CML patients in blast crisis have breakpoints localized to a specific region of the BCR

Chronic myelogenous leukemia (CML) is associated with the Philadelphia (Ph) chromosome, which results from a reciprocal translocation between chromosomes 9 and 22. This activates the abl oncogene by moving it from chromosome 9 and combining it with sequence located on chromosome 22. The new fusion gene, with chromosome 22 sequence at its 5' end and chromosome 9-abl sequence at its 3' end, generates a new messenger RNA (mRNA) and protein that are implicated in the pathogenesis of CML. The breakpoint near the c-abl locus on chromosome 9 can occur within a large area.
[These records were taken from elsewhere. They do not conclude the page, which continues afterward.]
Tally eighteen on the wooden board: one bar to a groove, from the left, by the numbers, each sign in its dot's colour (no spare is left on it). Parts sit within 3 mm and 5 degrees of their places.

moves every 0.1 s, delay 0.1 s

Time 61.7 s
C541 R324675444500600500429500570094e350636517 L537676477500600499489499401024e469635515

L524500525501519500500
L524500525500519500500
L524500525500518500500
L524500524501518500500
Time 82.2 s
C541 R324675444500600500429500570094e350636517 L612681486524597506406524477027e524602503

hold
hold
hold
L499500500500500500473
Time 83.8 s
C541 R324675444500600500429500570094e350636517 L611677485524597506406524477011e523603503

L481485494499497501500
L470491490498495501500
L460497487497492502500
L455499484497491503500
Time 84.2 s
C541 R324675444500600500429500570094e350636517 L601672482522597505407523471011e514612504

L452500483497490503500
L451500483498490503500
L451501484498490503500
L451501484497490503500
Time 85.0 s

In contrast, the breakpoints on chromosome 22 are concentrated within a 6 kilobase (kb) region termed the breakpoint cluster region (bcr). This study was designed to determine whether chronic-phase and blast crisis patients had identifiable differences in the structure of their Ph chromosomes. Restriction mapping of the chromosome 22 translocation breakpoints performed for 26 patients showed that the breakpoints of eight of the nine patients in blast crisis were in the 3' portion of the bcr, whereas the breakpoints in the 17 patients in the chronic phase were clustered in the 5' portion of the bcr. This suggests a strong correlation between a 3' bcr breakpoint and blast crisis in CML.